Artificial intelligence (AI) has become a central driver of economic transformation and global competition, according to the Organisation for Economic Co-operation and Development (OECD) in its “Science, Technology and Innovation Outlook 2025: Driving Change in a Shifting Landscape.” The report, approved in September 2025, underscores that governments must overhaul science and innovation policies to manage both the opportunities and disruptions posed by rapid AI advances.
The OECD warns that emerging technologies — particularly AI, biotechnology, and quantum computing — are converging in ways that will reshape innovation systems and economic power structures. Artificial intelligence is no longer just an enabling tool but a catalyst for cross-sectoral innovation, from synthetic biology and neurotechnology to earth observation and materials science. The report calls for “granular, mission-oriented” policymaking to ensure these advances deliver equitable benefits and align with broader sustainability and security goals.
A major theme is how AI’s rapid integration into scientific and industrial ecosystems demands new governance models. The OECD notes that AI systems now accelerate molecular design, generate real-time policy data, and assist in crisis forecasting, creating both efficiency gains and governance challenges. “Artificial intelligence is enabling protein design to create molecules with novel properties,” the Outlook states, highlighting the fusion of generative AI with life sciences to support personalized medicine and mental health treatments.
However, the report cautions that this “technology convergence” requires oversight to prevent concentration of power in a few countries or firms. The OECD urges member states to invest in shared “convergence spaces” — digital and physical infrastructures for AI collaboration — and to adopt governance frameworks that safeguard transparency, accountability, and cross-border data flows. Without international coordination, it warns, AI-driven innovation risks deepening inequalities and exacerbating geopolitical divides.
The Outlook also highlights the need for governments to balance research openness with national security. As countries compete to dominate AI and other frontier technologies, the OECD observes a growing “securitisation of science.” It recommends that research security measures be “proportionate, precise, and developed in partnership with scientists,” ensuring protection of sensitive data without fragmenting global collaboration.

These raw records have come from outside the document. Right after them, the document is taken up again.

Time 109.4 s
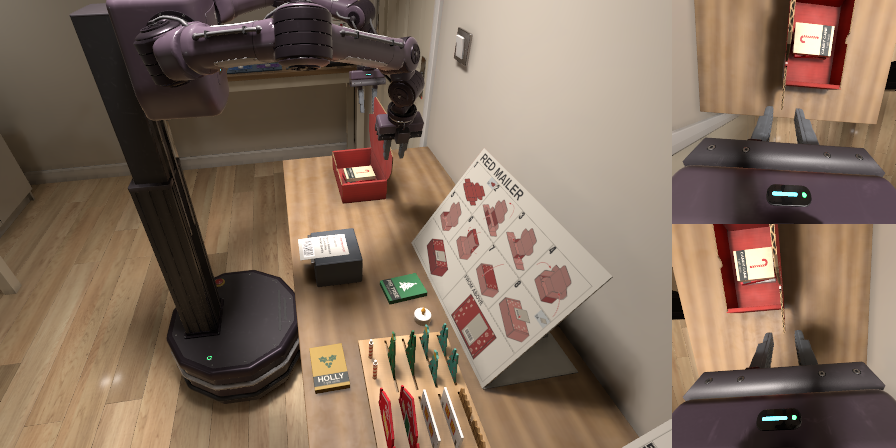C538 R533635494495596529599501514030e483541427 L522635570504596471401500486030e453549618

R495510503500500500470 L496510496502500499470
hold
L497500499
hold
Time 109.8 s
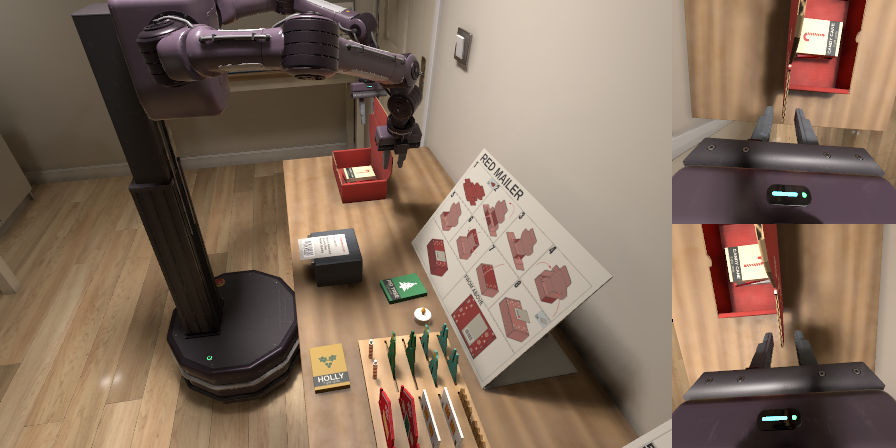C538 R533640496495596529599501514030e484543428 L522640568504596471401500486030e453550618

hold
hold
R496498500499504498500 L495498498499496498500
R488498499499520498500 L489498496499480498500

To keep pace with the speed of AI innovation, the OECD calls for agile policymaking, expanded foresight programs, and greater experimentation with data-driven governance models. It advocates embedding AI literacy in public institutions and using strategic intelligence tools — such as real-time data analytics and simulation models — to anticipate future shocks. Governments that can “learn and adapt as fast as AI evolves,” the report concludes, will be best positioned to steer technological change toward societal benefit.
Ultimately, the OECD’s 2025 Outlook frames artificial intelligence not as a single disruptive technology, but as the connective tissue of a new innovation era — one that will define the competitiveness, resilience, and inclusiveness of national economies in the decade ahead.